Using the global stage, Khan had attacked the government in New Delhi and called on the international community to recognise the Taliban. Modi on the other hand, accused Pakistan of exploiting the chaotic situation in Afghanistan.
Asserting that the destabilised Afghanistan will again emerge as a haven for international terrorists, the Pakistan PM had said that the international community must strengthen and stabilise the current government in the war-torn country.
Referring to the widespread criticism of Pakistan, Khan added, "for the current situation in Afghanistan, for some reason, Pakistan has been blamed for the turn of events, by politicians in the United States and some politicians in Europe."
Prime Minister Modi, in a veiled reference to Pakistan, had called on the international community to ensure that no country tries to take advantage of the delicate situation in Afghanistan and use it for its own selfish interests.

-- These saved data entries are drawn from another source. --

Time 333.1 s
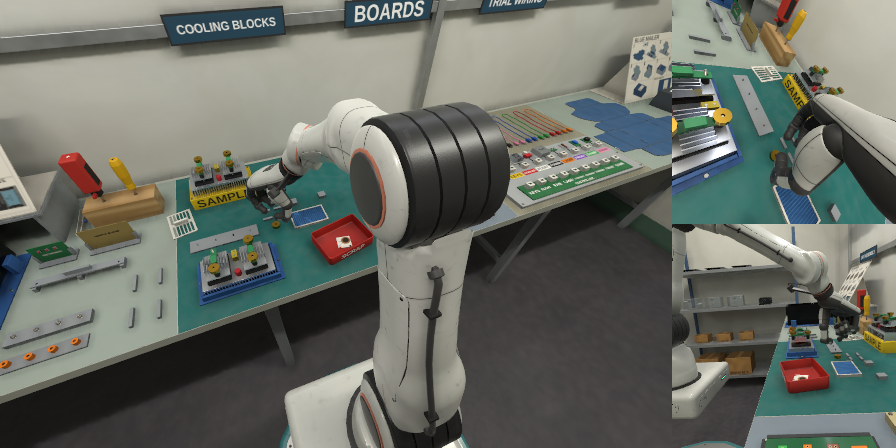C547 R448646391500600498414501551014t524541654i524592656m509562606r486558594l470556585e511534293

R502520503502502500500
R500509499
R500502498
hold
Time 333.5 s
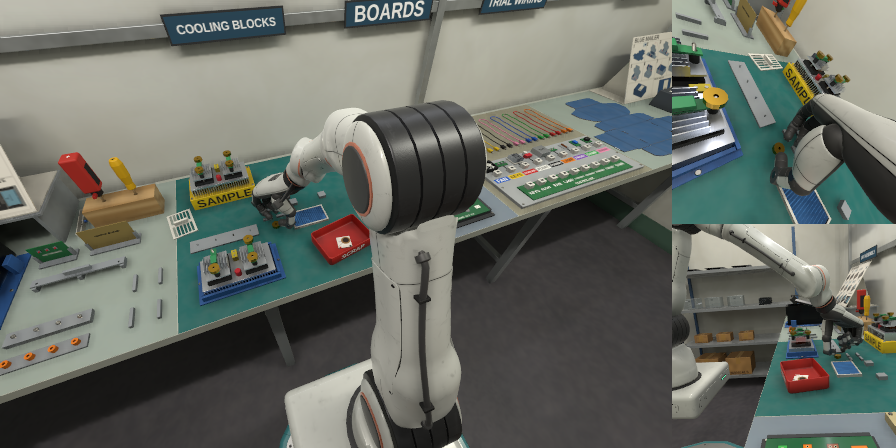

In his UNGA speech, Modi said that countries that are using terrorism as a "political tool" must understand that terrorism is an equally big threat to them. He also emphasised that women, children, and minorities in Afghanistan need help.
"We also need to ensure that no country tries to take advantage of the delicate situation in Afghanistan and use it for its own selfish interests. At this time, the people of Afghanistan, women, and children, minorities need help. We must fulfil our duties by providing them with help," PM Modi had said.
More than seven weeks after the US takeover of Afghanistan, US Deputy Secretary of State Wendy Sherman has embarked on a visit to India and Pakistan, where she is slated to hold a series of bilateral meetings with top officials of both countries.
According to Guillard, the last stage of this short stay in the Indian subcontinent offers an opportunity for the Pakistani authorities to show themselves in a less vindictive and more responsible light.
"But will they only be eager to seize this opportunity?" asked Guillard.